Festival grows with first-time vendors

Published 8:42 pm Monday, May 26, 2014

JONATHAN ROWE | DAILY NEWS FOSSILS: On Saturday at the Aurora Fossil Festival, Farid and Diane Oulahchoum showcased their fossil collection from Morocco for area residents and visitors. Pictured is what the fossil community refers to as Dessert Rose, formations of crystal clusters of gypsum and baryte made up of sand grains.

JONATHAN ROWE | DAILY NEWS
FOSSILS: On Saturday at the Aurora Fossil Festival, Farid and Diane Oulahchoum showcased their fossil collection from Morocco for area residents and visitors. Pictured is what the fossil community refers to as Dessert Rose, formations of crystal clusters of gypsum and baryte made up of sand grains.

 

Several first-time vendors presented their findings and other artifacts to area residents and visitors at the 2014 Aurora Fossil Festival on Saturday.

The festival featured vendors with tents full of shark teeth, fossil formations and other fossilized bones and items.

Megateeth Fossils displayed a vast array of shark teeth, particularly those of a pre-historic monster of the seas, the Megalodon. These teeth range in size from three inches to seven inches.

Megateeth Fossils Owner Bill Eberlein, of Savannah, Ga. said he does a lot of diving off the coasts of Savannah and the Outer Banks in North Carolina. Diving down anywhere from 40 feet to 100 feet, he has found hundreds of shark teeth — Megalodon teeth. This was Eberlein’s first year as a vendor at the festival.

“Everything I sell, I find myself,” Eberlein said. “It started out as kind of a hobby and it got to where I had so many teeth that it just took off. We donate some teeth to the auction here and some for the museum to sell.”

Other vendors, unlike Eberlein, specialize in fossils and rocks of a different nature. Steven and Rachel Miller, also first-time vendors at the festival showed their vast collection of agate slices and fossilized coral, which came from the Withlacoochee River in Florida. Steven Miller, who got his start as a kid, looking through fossil piles from New York’s Mohawk River, travels around to numerous festivals, displaying his findings.

“This is our first year here,” Miller said. “We’re having fun. I’ve been associated with the pit out here in the late 70s, early 80s so I’ve been familiar with this area and the teeth and the fossils here.”
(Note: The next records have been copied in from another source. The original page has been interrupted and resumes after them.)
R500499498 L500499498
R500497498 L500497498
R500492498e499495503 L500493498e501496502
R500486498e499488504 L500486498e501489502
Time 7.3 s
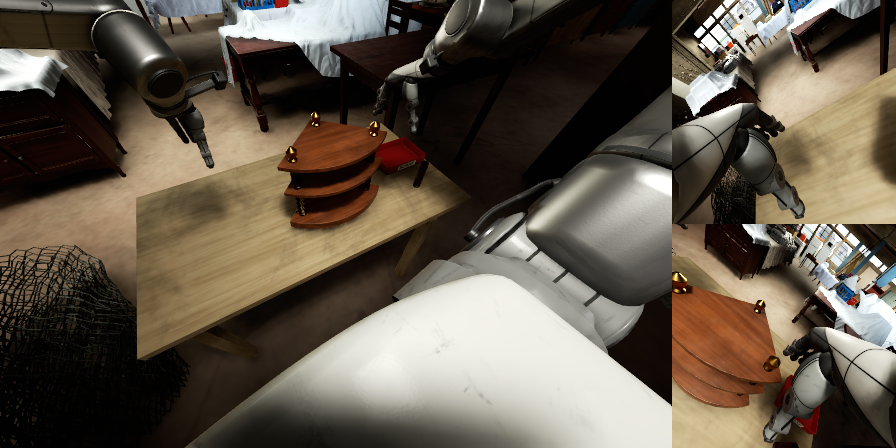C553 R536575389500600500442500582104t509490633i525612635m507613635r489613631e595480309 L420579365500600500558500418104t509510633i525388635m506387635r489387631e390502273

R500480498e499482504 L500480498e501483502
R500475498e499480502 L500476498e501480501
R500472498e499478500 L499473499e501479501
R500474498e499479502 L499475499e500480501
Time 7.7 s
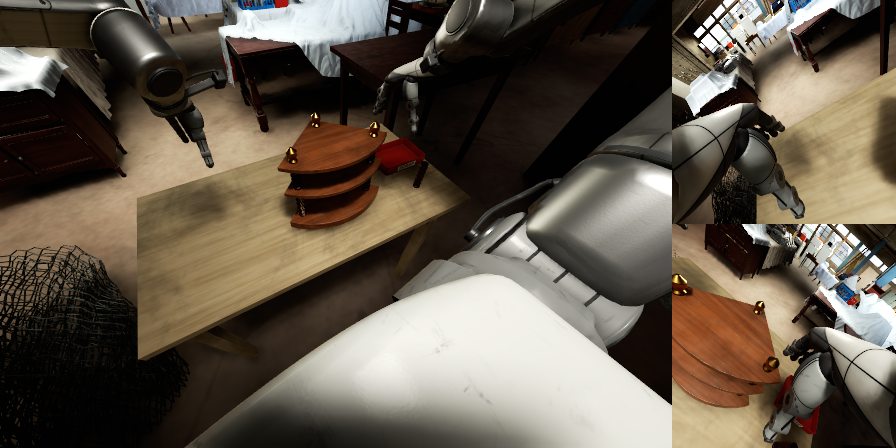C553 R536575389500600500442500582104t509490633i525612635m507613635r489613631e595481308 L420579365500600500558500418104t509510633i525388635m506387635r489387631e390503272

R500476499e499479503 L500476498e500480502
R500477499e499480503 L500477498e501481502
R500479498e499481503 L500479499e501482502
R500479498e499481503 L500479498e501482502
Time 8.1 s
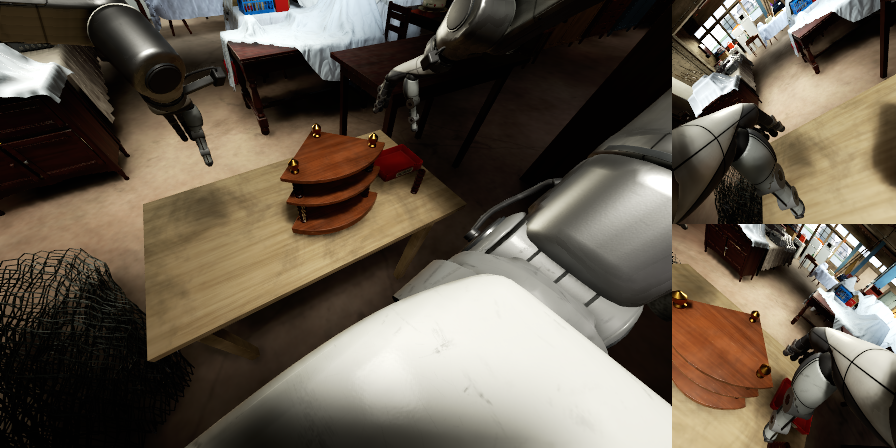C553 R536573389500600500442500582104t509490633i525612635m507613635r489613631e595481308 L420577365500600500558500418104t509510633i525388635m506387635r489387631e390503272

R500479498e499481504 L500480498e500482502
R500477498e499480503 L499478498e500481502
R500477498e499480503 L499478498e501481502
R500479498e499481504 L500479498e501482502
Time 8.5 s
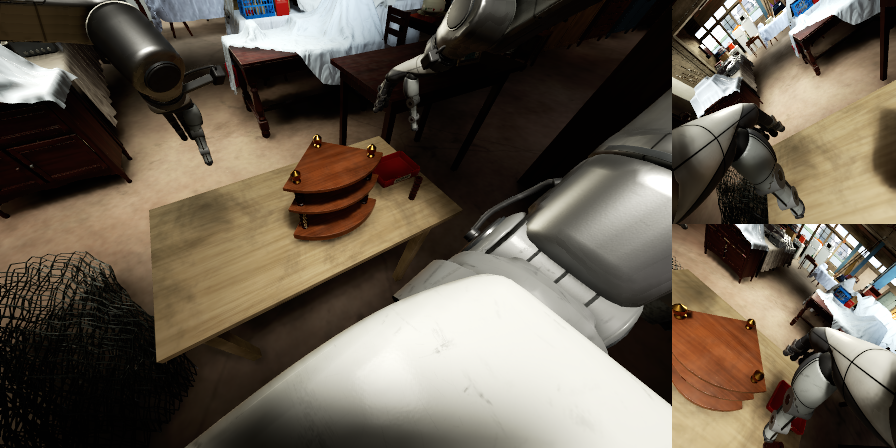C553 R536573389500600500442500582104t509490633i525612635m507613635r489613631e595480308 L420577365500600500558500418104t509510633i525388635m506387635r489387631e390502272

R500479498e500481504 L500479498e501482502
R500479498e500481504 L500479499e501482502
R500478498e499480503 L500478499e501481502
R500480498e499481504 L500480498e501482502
First-time vendors Farid and Diane Oulahchoum presented a number of findings from Farid’s native land, Morocco, including Dessert Rose, a name given to rose-like formations of crystal clusters of gypsum or barite and Azurite, a soft, deep blue copper mineral produced by weathering of copper ore deposits.
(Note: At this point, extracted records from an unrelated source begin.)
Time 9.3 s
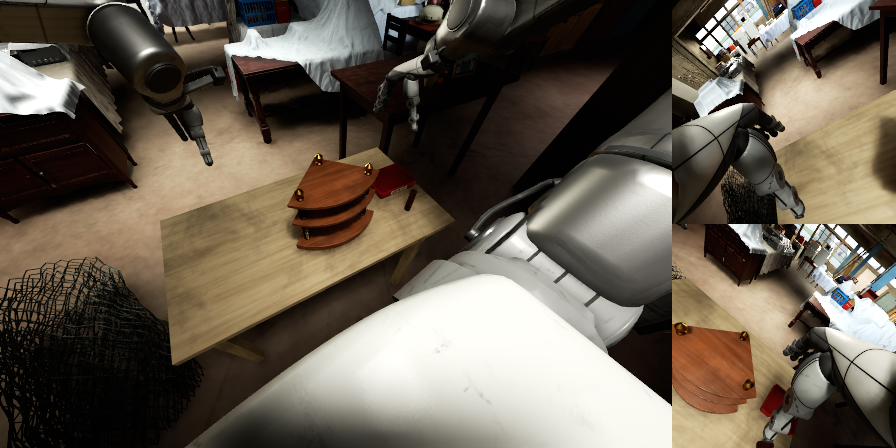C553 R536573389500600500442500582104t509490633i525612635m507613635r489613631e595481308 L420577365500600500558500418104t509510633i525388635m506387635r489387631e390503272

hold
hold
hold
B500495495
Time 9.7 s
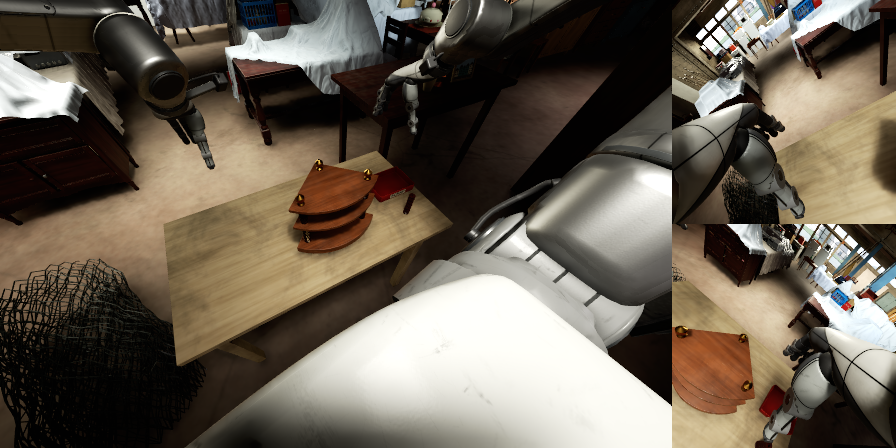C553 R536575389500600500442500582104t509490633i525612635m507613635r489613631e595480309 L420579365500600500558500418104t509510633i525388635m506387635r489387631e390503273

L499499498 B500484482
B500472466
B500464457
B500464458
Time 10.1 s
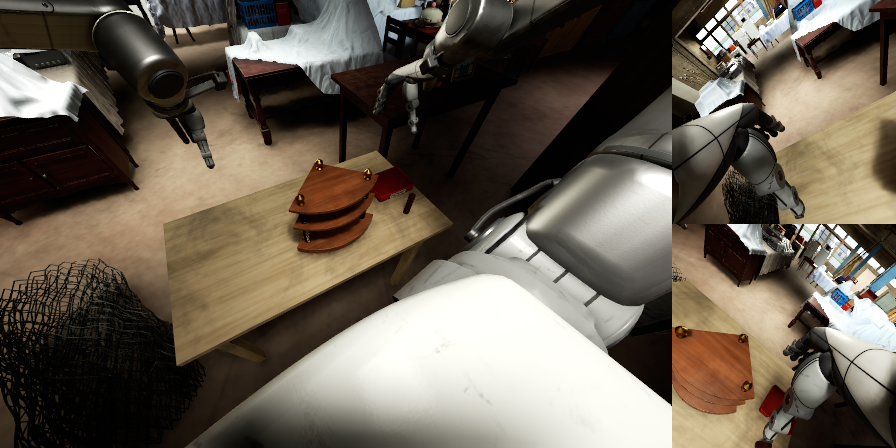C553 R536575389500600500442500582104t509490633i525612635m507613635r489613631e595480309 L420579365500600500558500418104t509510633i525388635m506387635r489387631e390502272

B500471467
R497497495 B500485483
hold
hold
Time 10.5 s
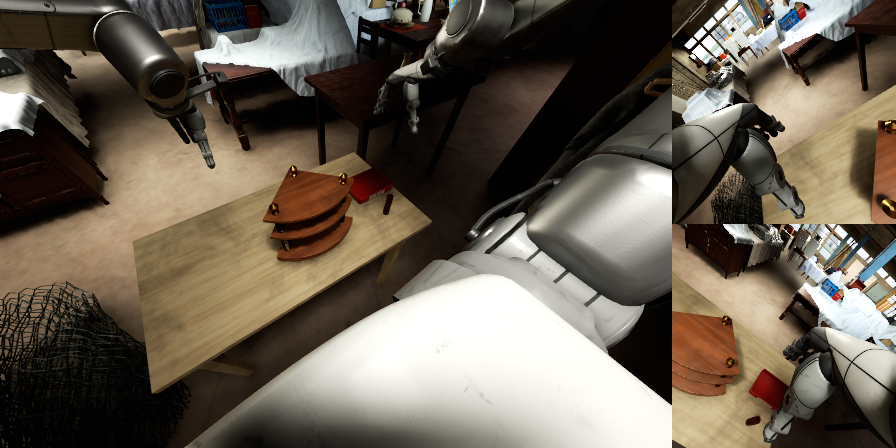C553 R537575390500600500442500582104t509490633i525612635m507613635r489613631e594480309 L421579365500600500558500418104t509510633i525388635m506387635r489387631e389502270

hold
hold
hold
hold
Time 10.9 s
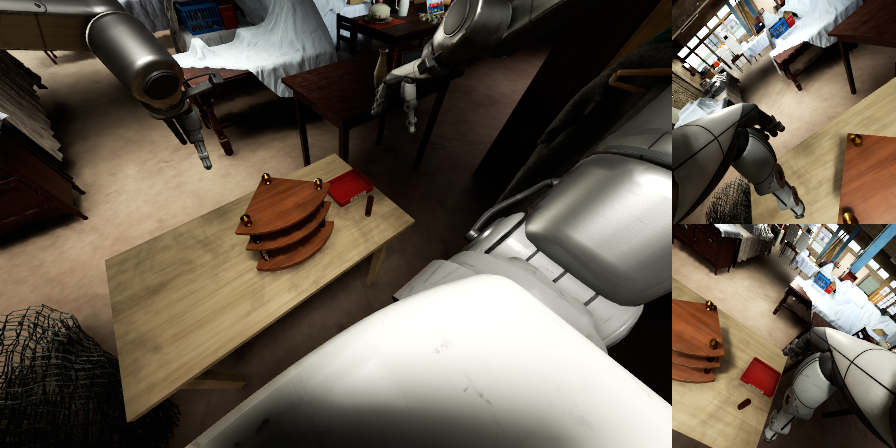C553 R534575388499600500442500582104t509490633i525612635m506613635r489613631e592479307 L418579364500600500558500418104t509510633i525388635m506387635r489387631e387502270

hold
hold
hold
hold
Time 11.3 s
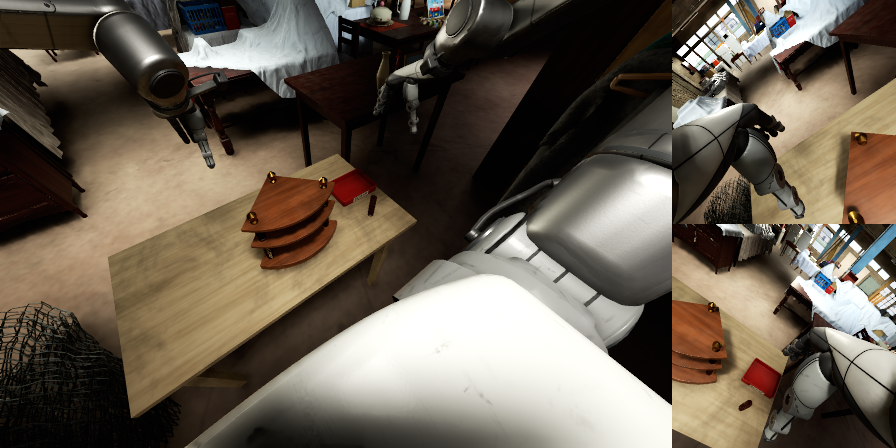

Diane Oulahchoum said they bring in good quality rocks and fossils.

“To hold a piece of history or to own a piece of history is truly amazing,” Diane Oulahchoum. “We’ve been really pleased and we have gotten a lot of repeat business so that’s how we got started.

Farid Oulahchoum said his rocks hail from the Atlas Mountains mines in Morocco, in which miners have no modern technology for excavation. The mines sell stones to dealers like Oulahchoum and the dealers present them in shows in the United States, such as the festival.

“Last year we came to observe,” Diane Oulahchoum said. “This year, we contacted them and said we wanted to be apart of it. So this is our first year as a vendor, but we plan to be back and we have already had people ask us to please bring more next year. This is a good show and this is something good for him (Farid). And for him to have come from Morocco, he loves his North Carolina.”

There were also many young excavation enthusiasts who spent parts of the day digging and panning the reject piles from PotashCorp of Aurora. Children and adults could be seen chipping away at the vast piles in hopes of finding the perfect shark tooth or fossil.

The festival also featured games, arts and crafts, carnival rides and a Confederate encampment, teaching festivalgoers about the South’s role in the Civil War. There was also an auction in which the Aurora Fossil Museum auctioned off fossils, rocks and other precious artifacts to fossil enthusiasts.